The Different Versions of ASP.NET Core

As I indicated in the previous section, ASP.NET Core is a complete reboot of the Microsoft framework for writing web application software.

But the moniker ASP.NET Core denotes some radically different realities:

  • The version of ASP.NET Core which targets Kestrel. This is the main version that Microsoft is promoting. Kestrel is an open-source asynchronous HTTP server with very good performance characteristic. If you target .NET Core as your runtime, this is the only available option. Kestrel and .NET Core can be deployed to Linux (possibly using nginx or Apache as a reverse proxy).
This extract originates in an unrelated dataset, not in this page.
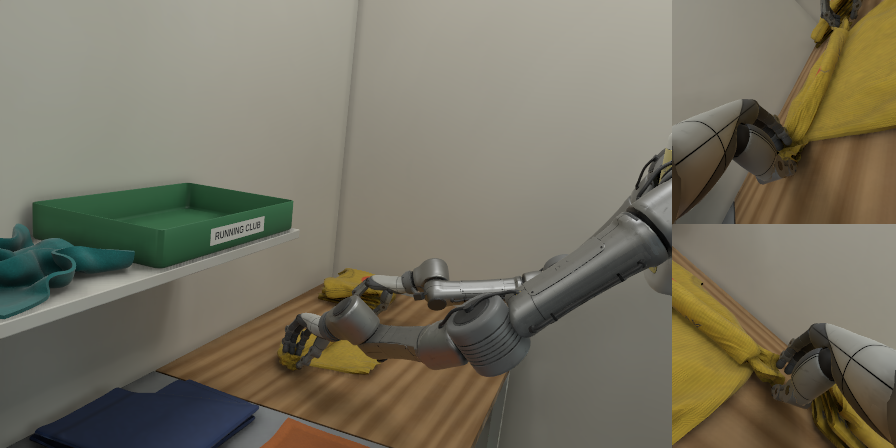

You can also target .NET Standard or .NET 4.7 for Windows. In this flavor of ASP.NET Core, the entire HTTP pipeline has been rewritten from scratch, and you can inject your own middleware, as in any modern web application framework.

  • The version of ASP.NET Core which integrates with the IIS pipeline. This flavor of ASP.NET Core integrates with the classic IIS pipeline introduced for ASP.NET and it relies on the System.Web classes and their global variables. If you adopt this flavor of ASP.NET Core you have to target .NET 4.7 and run the web application on IIS on a Windows Server. In addition some features, such as writing your own custom middleware, are not available. The advantage of this flavor of ASP.NET Core, is that it can be viewed as an incremental update from the old ASP.NET MVC and ASP.NET Web API frameworks. Unless you have some existing ASP.NET code, you should probably stay away from this configuration for new projects.

  • Finally you can use ASP.NET Core with Kestrel inside IIS. So this is the option where you are essentially using IIS as a reverse proxy for the Kestrel server. In this version you sort of get the best of both worlds: your Windows centric IT team can continue managing IIS sites as before, and you get all the features and performance improvements available to the Kestrel stack. This is achieved by installing a custom IIS module provided by Microsoft, which is called the ASP.NET Core Module. This is the recommended way to deploy ASP.NET Core on Windows servers. On Linux Microsoft recommends using nginx or Apache in similar reverse proxy configurations.

Conclusion

.NET Core and ASP.NET Core are very compelling open source technologies promoted by Microsoft. The frameworks, libraries, compilers and runtime are published on Github. You can use Visual Studio Code, another open-source piece of software to write C# code and deploy it to Linux, possibly via docker containers.

But make no mistake, Microsoft still has ways to make money:

  • Microsoft sells access to Azure, their own cloud computing platform which competes with the likes of AWS and Google Cloud. Naturally Azure integrates very well with ASP.NET Core.

  • Microsoft also sells Visual Studio 2017, which unlike Visual Studio Code is closed source software. Although it may be used for free under some circumstances, for most commercial settings you will have to pay a subscription to use it.

  • Microsoft is also strongly pushing SQL Server, their closed source relational database server. It has better integration than any other SQL databases with the .NET Core stack. Traditionally SQL Server used to run on Windows Servers only, but since the last release of SQL Server 2017 last October, the software can now be deployed to Linux servers as well.